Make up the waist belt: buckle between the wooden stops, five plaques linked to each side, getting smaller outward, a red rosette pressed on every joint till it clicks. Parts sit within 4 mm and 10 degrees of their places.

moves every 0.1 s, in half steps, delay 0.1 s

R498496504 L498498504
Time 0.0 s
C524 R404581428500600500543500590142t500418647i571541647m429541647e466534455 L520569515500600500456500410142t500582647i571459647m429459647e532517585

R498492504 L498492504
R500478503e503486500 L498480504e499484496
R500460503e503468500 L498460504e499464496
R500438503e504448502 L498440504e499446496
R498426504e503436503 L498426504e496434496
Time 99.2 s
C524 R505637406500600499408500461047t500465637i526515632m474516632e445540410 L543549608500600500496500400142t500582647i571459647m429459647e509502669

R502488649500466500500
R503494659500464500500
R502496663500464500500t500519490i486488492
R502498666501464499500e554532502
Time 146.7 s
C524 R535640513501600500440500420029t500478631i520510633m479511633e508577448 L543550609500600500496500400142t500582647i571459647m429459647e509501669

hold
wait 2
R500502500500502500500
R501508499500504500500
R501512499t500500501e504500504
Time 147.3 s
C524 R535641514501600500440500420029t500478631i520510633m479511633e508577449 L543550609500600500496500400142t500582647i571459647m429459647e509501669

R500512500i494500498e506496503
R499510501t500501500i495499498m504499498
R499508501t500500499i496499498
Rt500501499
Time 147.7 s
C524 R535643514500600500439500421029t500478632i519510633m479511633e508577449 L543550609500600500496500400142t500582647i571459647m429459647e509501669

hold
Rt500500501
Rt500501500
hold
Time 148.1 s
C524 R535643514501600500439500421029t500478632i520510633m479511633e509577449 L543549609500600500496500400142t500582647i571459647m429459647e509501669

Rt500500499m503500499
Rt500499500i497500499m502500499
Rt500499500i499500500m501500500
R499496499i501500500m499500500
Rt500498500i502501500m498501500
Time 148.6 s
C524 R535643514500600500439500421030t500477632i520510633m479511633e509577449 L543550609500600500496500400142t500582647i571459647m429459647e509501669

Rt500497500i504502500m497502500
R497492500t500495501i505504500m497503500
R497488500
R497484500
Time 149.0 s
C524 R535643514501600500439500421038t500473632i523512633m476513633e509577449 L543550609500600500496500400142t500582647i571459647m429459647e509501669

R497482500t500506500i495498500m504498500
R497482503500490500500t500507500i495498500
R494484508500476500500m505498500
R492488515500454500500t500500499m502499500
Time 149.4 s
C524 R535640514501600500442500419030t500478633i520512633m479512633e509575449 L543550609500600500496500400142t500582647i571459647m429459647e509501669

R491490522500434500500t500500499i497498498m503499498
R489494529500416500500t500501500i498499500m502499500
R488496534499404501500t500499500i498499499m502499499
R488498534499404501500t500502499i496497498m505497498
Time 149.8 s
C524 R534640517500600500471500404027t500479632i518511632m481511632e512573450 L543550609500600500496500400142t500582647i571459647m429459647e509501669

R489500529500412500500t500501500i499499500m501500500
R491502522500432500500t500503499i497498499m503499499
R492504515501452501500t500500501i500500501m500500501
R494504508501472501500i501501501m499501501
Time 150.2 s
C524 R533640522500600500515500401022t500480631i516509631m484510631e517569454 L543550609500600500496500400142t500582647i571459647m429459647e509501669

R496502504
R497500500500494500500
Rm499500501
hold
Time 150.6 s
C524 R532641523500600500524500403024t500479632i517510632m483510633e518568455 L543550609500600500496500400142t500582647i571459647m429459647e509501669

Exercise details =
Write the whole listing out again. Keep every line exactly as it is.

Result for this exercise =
Make up the waist belt: buckle between the wooden stops, five plaques linked to each side, getting smaller outward, a red rosette pressed on every joint till it clicks. Parts sit within 4 mm and 10 degrees of their places.

moves every 0.1 s, in half steps, delay 0.1 s

R498496504 L498498504
Time 0.0 s
C524 R404581428500600500543500590142t500418647i571541647m429541647e466534455 L520569515500600500456500410142t500582647i571459647m429459647e532517585

R498492504 L498492504
R500478503e503486500 L498480504e499484496
R500460503e503468500 L498460504e499464496
R500438503e504448502 L498440504e499446496
R498426504e503436503 L498426504e496434496
Time 99.2 s
C524 R505637406500600499408500461047t500465637i526515632m474516632e445540410 L543549608500600500496500400142t500582647i571459647m429459647e509502669

R502488649500466500500
R503494659500464500500
R502496663500464500500t500519490i486488492
R502498666501464499500e554532502
Time 146.7 s
C524 R535640513501600500440500420029t500478631i520510633m479511633e508577448 L543550609500600500496500400142t500582647i571459647m429459647e509501669

hold
wait 2
R500502500500502500500
R501508499500504500500
R501512499t500500501e504500504
Time 147.3 s
C524 R535641514501600500440500420029t500478631i520510633m479511633e508577449 L543550609500600500496500400142t500582647i571459647m429459647e509501669

R500512500i494500498e506496503
R499510501t500501500i495499498m504499498
R499508501t500500499i496499498
Rt500501499
Time 147.7 s
C524 R535643514500600500439500421029t500478632i519510633m479511633e508577449 L543550609500600500496500400142t500582647i571459647m429459647e509501669

hold
Rt500500501
Rt500501500
hold
Time 148.1 s
C524 R535643514501600500439500421029t500478632i520510633m479511633e509577449 L543549609500600500496500400142t500582647i571459647m429459647e509501669

Rt500500499m503500499
Rt500499500i497500499m502500499
Rt500499500i499500500m501500500
R499496499i501500500m499500500
Rt500498500i502501500m498501500
Time 148.6 s
C524 R535643514500600500439500421030t500477632i520510633m479511633e509577449 L543550609500600500496500400142t500582647i571459647m429459647e509501669

Rt500497500i504502500m497502500
R497492500t500495501i505504500m497503500
R497488500
R497484500
Time 149.0 s
C524 R535643514501600500439500421038t500473632i523512633m476513633e509577449 L543550609500600500496500400142t500582647i571459647m429459647e509501669

R497482500t500506500i495498500m504498500
R497482503500490500500t500507500i495498500
R494484508500476500500m505498500
R492488515500454500500t500500499m502499500
Time 149.4 s
C524 R535640514501600500442500419030t500478633i520512633m479512633e509575449 L543550609500600500496500400142t500582647i571459647m429459647e509501669

R491490522500434500500t500500499i497498498m503499498
R489494529500416500500t500501500i498499500m502499500
R488496534499404501500t500499500i498499499m502499499
R488498534499404501500t500502499i496497498m505497498
Time 149.8 s
C524 R534640517500600500471500404027t500479632i518511632m481511632e512573450 L543550609500600500496500400142t500582647i571459647m429459647e509501669

R489500529500412500500t500501500i499499500m501500500
R491502522500432500500t500503499i497498499m503499499
R492504515501452501500t500500501i500500501m500500501
R494504508501472501500i501501501m499501501
Time 150.2 s
C524 R533640522500600500515500401022t500480631i516509631m484510631e517569454 L543550609500600500496500400142t500582647i571459647m429459647e509501669

R496502504
R497500500500494500500
Rm499500501
hold
Time 150.6 s
C524 R532641523500600500524500403024t500479632i517510632m483510633e518568455 L543550609500600500496500400142t500582647i571459647m429459647e509501669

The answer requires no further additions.